Still, I’m reminded of the most annoying response to people who defend free speech when people are excluded from private platforms: freedom of speech doesn’t mean freedom from consequences! 

But most of us understand that there has to be a limit to these “consequences”

Sure — it can be true. If you kept banging on about how tall male opinion columnists called Ben are arseholes I wouldn’t be denying you freedom of speech if I decided not to be your friend. But most of us understand that there has to be a limit to these “consequences”. If I protested against your right to make a livelihood, access private businesses, maintain a social life et cetera I could hardly maintain that I accept your right to free speech. 

There are two kinds of free speech: the formal legal kind (which, of course, is also heavily circumscribed) and the informal social kind. I think the same has to be true with the “presumption of innocence”.
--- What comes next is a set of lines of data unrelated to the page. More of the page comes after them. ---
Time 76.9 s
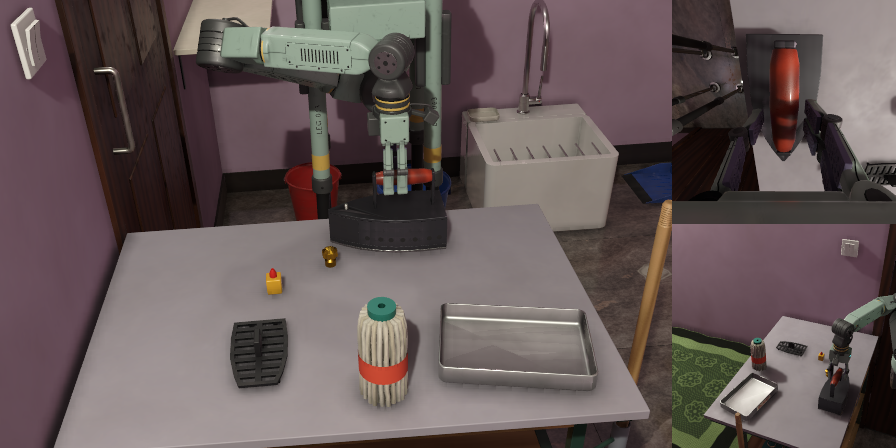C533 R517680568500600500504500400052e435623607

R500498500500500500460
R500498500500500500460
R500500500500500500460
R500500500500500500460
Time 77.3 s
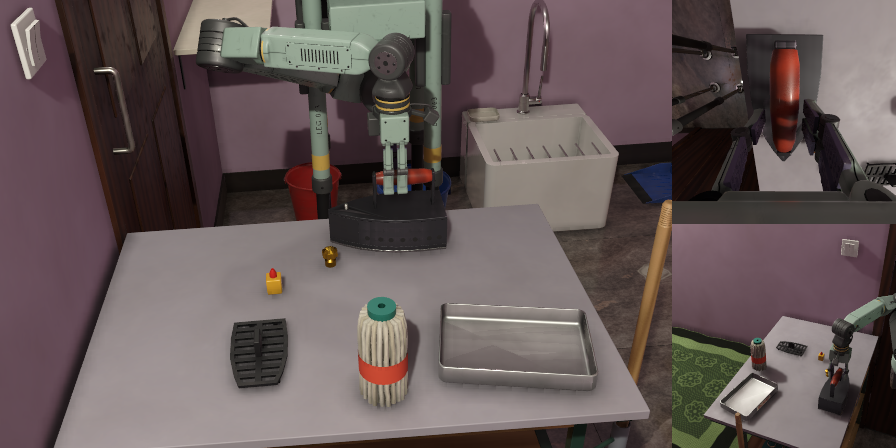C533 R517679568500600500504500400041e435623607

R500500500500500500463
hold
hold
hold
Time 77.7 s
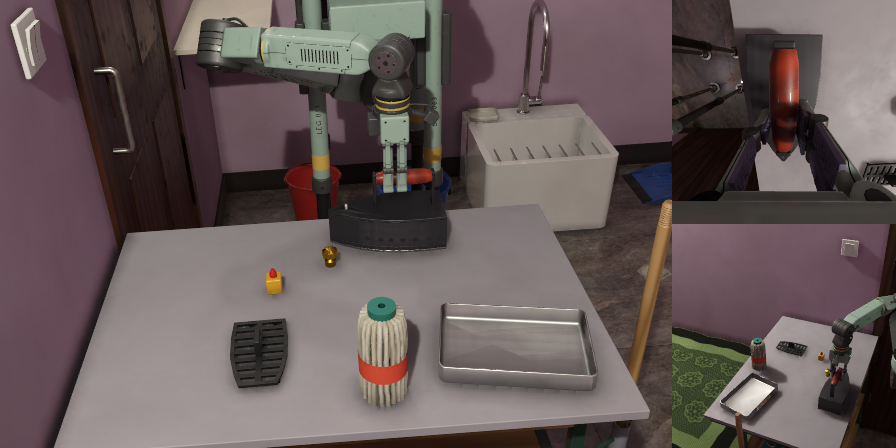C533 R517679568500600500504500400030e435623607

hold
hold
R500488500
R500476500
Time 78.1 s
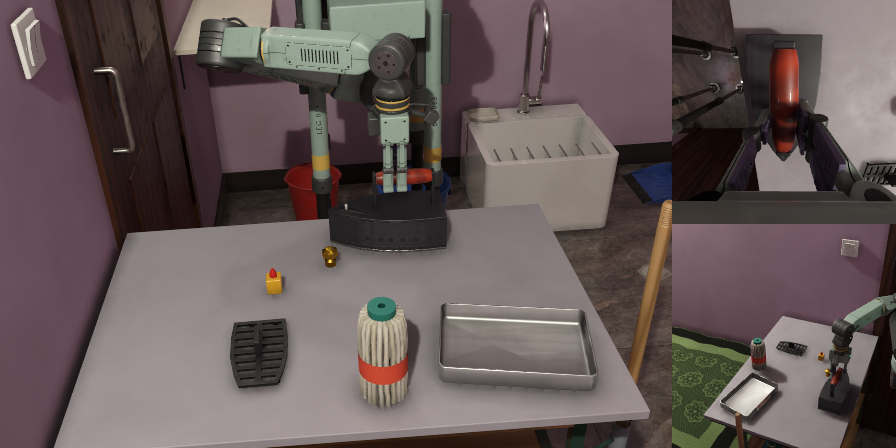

We are not just talking about people’s private individual judgements, after all. Mr Brand has been dropped by his agents, his shows are being cancelled, and YouTube has said that he is blocked from making money on the platform

You can understand the potential reasoning. YouTube makes, and dispenses, money through its adverts. Having someone accused of rape and sexual assault making money off their platform could be bad for business. Yet when the chair of the Culture, Media and Sport Committee is allegedly sending letters to media platforms trying to talk them into demonetising Brand — as claimed by Rumble, a sort of younger, rowdier cousin of YouTube — we might not be talking about cold business decisions but state power bypassing the legal process to pursue the sanctioning of people who have never been convicted. If that doesn’t smell off to you then your odour receptors might have been fried.

There has to be a limit here. To what extent do people accused of crimes enjoy the presumption of innocence if they can’t make a living? (Sure, Brand is probably rich enough that he could live for four lifetimes without bothering to work again. But it seems unprincipled to suggest that your treatment, in a moral matter, should hinge on your personal wealth.)

Perhaps the police will pull us out of this ethical ditch by launching an investigation. Brand could also attempt to clear his name with a libel case. If he is innocent I hope he will. After all, this is not — as some people have suggested — only an example of “she said, he said”. It is at least claimed that there is material evidence (texted admissions of guilt, though non-specific, and medical records from a rape crisis centre). There is, in other words, a lot to be analysed rather than just assertions to be flung back and forth. 

But how should we behave in lieu of legal proceedings? This feels dreadful to say as an opinion columnist — the general attitude of our kind being one of Godlike confidence — but I’m not entirely sure. I only know we have to draw a line somewhere and it cannot be in front of a prison’s gates. Perhaps the most eccentric anti-Brand intervention came from former Secretary of State for Digital, Culture, Media and Sport Nadine Dorries, who attacked Brand’s wife for standing by him. If even your marriage is expected to collapse, what exactly does the presumption of innocence offer you except the freedom to open a door?

Yes, a lot of the people who are banging on about the presumption of innocence have in fact assumed that Brand is innocent — the sort of people whose admiration for his vaccine-bashing, Bill Gates-trashing shtick have led them to call him a hero and announce their support. I don’t have time for that (which, granted, is easy to say when I always thought he was an oleaginous aspiring cult leader).

Yet to maintain the presumption of innocence to the extent that you won’t actively call someone guilty but will behave in every sense as if they are guilty seems like cowardice. When you delete someone’s entire back catalogue — to erase any sign of their existence — you’re not expressing a private suspicion. You’re making a very public statement about them as a human being. To pretend that you have any doubts, in such circumstances, is like pretending to be an agnostic as you do a line of coke off the Bible.

One hopes that some form of official investigation will begin soon, that the truth will prevail, and that justice will triumph.